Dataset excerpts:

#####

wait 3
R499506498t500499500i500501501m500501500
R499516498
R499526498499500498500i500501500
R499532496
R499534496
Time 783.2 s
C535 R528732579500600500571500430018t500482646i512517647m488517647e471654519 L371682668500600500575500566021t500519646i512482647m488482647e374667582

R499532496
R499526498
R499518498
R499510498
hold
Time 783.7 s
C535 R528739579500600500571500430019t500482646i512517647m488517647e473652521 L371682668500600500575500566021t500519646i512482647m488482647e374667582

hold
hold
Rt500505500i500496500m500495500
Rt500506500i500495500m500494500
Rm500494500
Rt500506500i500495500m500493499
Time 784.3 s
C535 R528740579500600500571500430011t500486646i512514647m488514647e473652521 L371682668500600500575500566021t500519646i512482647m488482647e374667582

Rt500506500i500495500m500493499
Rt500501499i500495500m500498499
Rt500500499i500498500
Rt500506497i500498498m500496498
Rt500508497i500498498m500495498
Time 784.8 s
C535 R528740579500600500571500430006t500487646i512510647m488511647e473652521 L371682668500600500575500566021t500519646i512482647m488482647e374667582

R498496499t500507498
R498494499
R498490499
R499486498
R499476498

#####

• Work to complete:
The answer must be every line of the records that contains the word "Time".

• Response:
Time 783.2 s
Time 783.7 s
Time 784.3 s
Time 784.8 s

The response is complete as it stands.